I am also considering the possibility of a decline in the GBP/USD pair, but I believe that before any sustained drop occurs, we need to see a local corrective rally first. I base this outlook on my recent observations of the price action, particularly around a key Fibonacci level. I have noticed that the price is currently trading near the 50% Fibonacci retracement support level, and I view this as a significant area for potential reversal. I saw that the market reversed after testing this level, and I interpret this as an early signal that buying pressure may be entering the market. I would be very encouraged if a proper correction forms from this point because it would validate my short-term bullish outlook. In that scenario, I anticipate that we could see a controlled upward move to the 23.6% Fibonacci resistance level. I believe this area represents the most logical target for a correction because it is the next major retracement level and often acts as a ceiling in a broader downtrend. I think that once the price reaches that resistance, it would be an ideal setup to reverse and resume the larger decline.

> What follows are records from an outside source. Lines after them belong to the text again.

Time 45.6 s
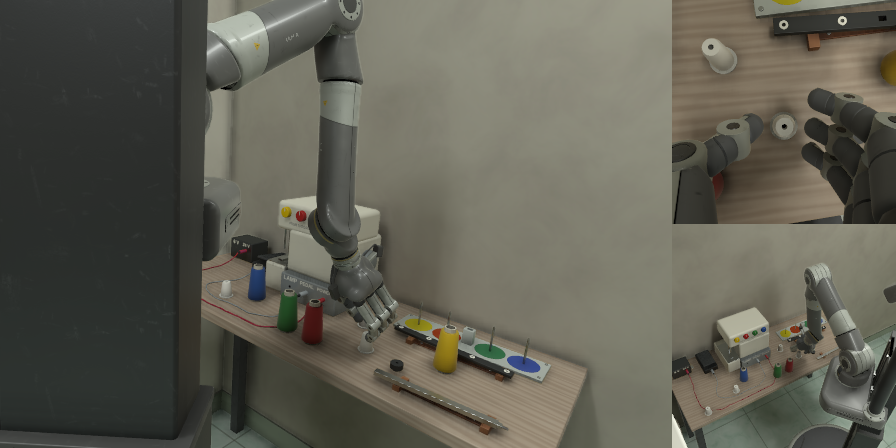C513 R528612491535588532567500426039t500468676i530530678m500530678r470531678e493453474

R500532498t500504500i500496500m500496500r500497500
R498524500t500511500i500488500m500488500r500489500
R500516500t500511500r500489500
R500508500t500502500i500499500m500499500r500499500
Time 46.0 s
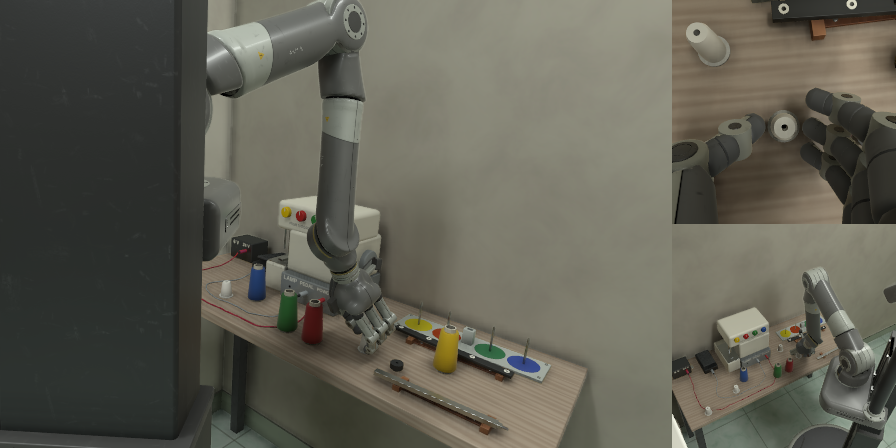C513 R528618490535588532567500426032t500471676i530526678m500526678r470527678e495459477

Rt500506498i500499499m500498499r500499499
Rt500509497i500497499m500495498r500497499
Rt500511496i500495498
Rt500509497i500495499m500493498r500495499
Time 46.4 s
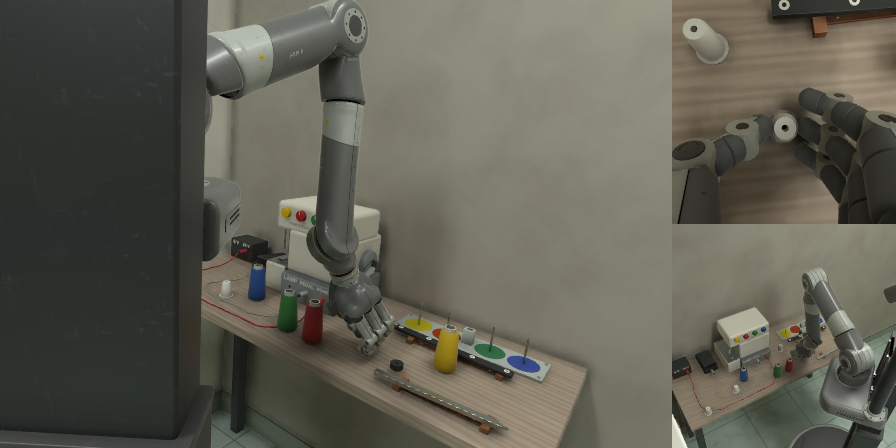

If my analysis is correct, I expect the subsequent drop to target the 61.8% Fibonacci level at 1.3350, which I calculate to be approximately 300 points away from the current market position

GBP/USD

I must explain that my expectations are not arbitrary; they are based on a specific internal pattern that I am closely monitoring. I anticipate that this pattern will form during the anticipated move from the 50% support level up to the 23.6% resistance level. I am looking for this internal structure to confirm the strength of the correction and provide me with a high-probability entry point for a short position. I know that trading always involves uncertainty, and I am fully aware of the risks involved in this setup. I acknowledge that there is a chance that GBP/USD could rise a little further than I initially expect, perhaps extending to the 14.6% Fibonacci level if the bullish momentum is stronger than anticipated. However, I remain convinced that even if it pushes that far, the overall growth should still be capped relatively soon. I strongly believe that the upward move will ultimately end at the 23.6% Fibonacci level, if a rally even begins at all. I am prepared for the possibility that my anticipated correction might not materialize, but I am comfortable with my analysis. I am documenting these thoughts as my current perspective, and I will continue to monitor the price action to see if it aligns with the internal pattern I am expecting. I know that patience is key, and I am waiting for the market to give me the confirmation I need before making any decisions.